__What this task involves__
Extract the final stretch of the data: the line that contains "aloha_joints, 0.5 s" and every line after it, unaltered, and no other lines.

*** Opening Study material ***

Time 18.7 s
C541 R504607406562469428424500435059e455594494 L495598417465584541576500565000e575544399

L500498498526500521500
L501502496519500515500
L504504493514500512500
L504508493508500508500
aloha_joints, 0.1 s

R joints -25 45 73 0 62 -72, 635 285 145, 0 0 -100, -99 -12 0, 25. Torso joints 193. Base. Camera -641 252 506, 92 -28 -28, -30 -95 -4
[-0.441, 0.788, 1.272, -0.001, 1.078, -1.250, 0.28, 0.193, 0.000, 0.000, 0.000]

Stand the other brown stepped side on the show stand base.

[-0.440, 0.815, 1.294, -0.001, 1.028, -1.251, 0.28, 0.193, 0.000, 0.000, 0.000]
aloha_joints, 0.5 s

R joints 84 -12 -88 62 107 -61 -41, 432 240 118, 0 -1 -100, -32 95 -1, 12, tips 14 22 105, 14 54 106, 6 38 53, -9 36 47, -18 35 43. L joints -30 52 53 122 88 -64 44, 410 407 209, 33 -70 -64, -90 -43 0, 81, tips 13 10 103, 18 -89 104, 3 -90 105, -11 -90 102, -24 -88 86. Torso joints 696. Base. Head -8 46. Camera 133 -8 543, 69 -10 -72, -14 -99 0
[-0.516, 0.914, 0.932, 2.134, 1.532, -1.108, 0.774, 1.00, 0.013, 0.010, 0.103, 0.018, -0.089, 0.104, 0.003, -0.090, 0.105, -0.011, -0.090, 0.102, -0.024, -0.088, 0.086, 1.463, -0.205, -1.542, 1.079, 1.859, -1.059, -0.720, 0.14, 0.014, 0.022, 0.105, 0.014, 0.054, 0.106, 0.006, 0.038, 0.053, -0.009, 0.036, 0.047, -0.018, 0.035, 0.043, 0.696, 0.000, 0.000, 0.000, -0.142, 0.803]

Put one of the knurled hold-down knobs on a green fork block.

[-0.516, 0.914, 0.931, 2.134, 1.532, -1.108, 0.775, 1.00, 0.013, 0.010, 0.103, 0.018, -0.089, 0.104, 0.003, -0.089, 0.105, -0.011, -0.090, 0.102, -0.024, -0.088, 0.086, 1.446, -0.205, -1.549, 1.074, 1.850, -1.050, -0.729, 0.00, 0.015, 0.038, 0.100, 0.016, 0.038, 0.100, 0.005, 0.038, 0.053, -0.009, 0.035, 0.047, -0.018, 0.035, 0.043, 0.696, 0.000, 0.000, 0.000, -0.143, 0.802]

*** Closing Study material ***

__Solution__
aloha_joints, 0.5 s

R joints 84 -12 -88 62 107 -61 -41, 432 240 118, 0 -1 -100, -32 95 -1, 12, tips 14 22 105, 14 54 106, 6 38 53, -9 36 47, -18 35 43. L joints -30 52 53 122 88 -64 44, 410 407 209, 33 -70 -64, -90 -43 0, 81, tips 13 10 103, 18 -89 104, 3 -90 105, -11 -90 102, -24 -88 86. Torso joints 696. Base. Head -8 46. Camera 133 -8 543, 69 -10 -72, -14 -99 0
[-0.516, 0.914, 0.932, 2.134, 1.532, -1.108, 0.774, 1.00, 0.013, 0.010, 0.103, 0.018, -0.089, 0.104, 0.003, -0.090, 0.105, -0.011, -0.090, 0.102, -0.024, -0.088, 0.086, 1.463, -0.205, -1.542, 1.079, 1.859, -1.059, -0.720, 0.14, 0.014, 0.022, 0.105, 0.014, 0.054, 0.106, 0.006, 0.038, 0.053, -0.009, 0.036, 0.047, -0.018, 0.035, 0.043, 0.696, 0.000, 0.000, 0.000, -0.142, 0.803]

Put one of the knurled hold-down knobs on a green fork block.

[-0.516, 0.914, 0.931, 2.134, 1.532, -1.108, 0.775, 1.00, 0.013, 0.010, 0.103, 0.018, -0.089, 0.104, 0.003, -0.089, 0.105, -0.011, -0.090, 0.102, -0.024, -0.088, 0.086, 1.446, -0.205, -1.549, 1.074, 1.850, -1.050, -0.729, 0.00, 0.015, 0.038, 0.100, 0.016, 0.038, 0.100, 0.005, 0.038, 0.053, -0.009, 0.035, 0.047, -0.018, 0.035, 0.043, 0.696, 0.000, 0.000, 0.000, -0.143, 0.802]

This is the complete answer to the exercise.